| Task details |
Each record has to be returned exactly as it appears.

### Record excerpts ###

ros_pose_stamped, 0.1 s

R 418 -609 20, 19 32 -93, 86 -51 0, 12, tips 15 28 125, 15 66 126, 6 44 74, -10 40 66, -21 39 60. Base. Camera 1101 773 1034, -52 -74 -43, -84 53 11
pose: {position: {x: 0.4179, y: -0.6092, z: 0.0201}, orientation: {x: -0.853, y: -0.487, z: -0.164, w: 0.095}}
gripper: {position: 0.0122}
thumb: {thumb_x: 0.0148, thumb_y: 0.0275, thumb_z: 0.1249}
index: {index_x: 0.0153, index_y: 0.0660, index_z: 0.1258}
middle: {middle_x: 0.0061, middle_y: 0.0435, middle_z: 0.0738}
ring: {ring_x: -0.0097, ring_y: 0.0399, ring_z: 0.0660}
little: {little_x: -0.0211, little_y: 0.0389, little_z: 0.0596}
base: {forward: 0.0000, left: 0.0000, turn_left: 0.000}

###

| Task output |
ros_pose_stamped, 0.1 s

R 418 -609 20, 19 32 -93, 86 -51 0, 12, tips 15 28 125, 15 66 126, 6 44 74, -10 40 66, -21 39 60. Base. Camera 1101 773 1034, -52 -74 -43, -84 53 11
pose: {position: {x: 0.4179, y: -0.6092, z: 0.0201}, orientation: {x: -0.853, y: -0.487, z: -0.164, w: 0.095}}
gripper: {position: 0.0122}
thumb: {thumb_x: 0.0148, thumb_y: 0.0275, thumb_z: 0.1249}
index: {index_x: 0.0153, index_y: 0.0660, index_z: 0.1258}
middle: {middle_x: 0.0061, middle_y: 0.0435, middle_z: 0.0738}
ring: {ring_x: -0.0097, ring_y: 0.0399, ring_z: 0.0660}
little: {little_x: -0.0211, little_y: 0.0389, little_z: 0.0596}
base: {forward: 0.0000, left: 0.0000, turn_left: 0.000}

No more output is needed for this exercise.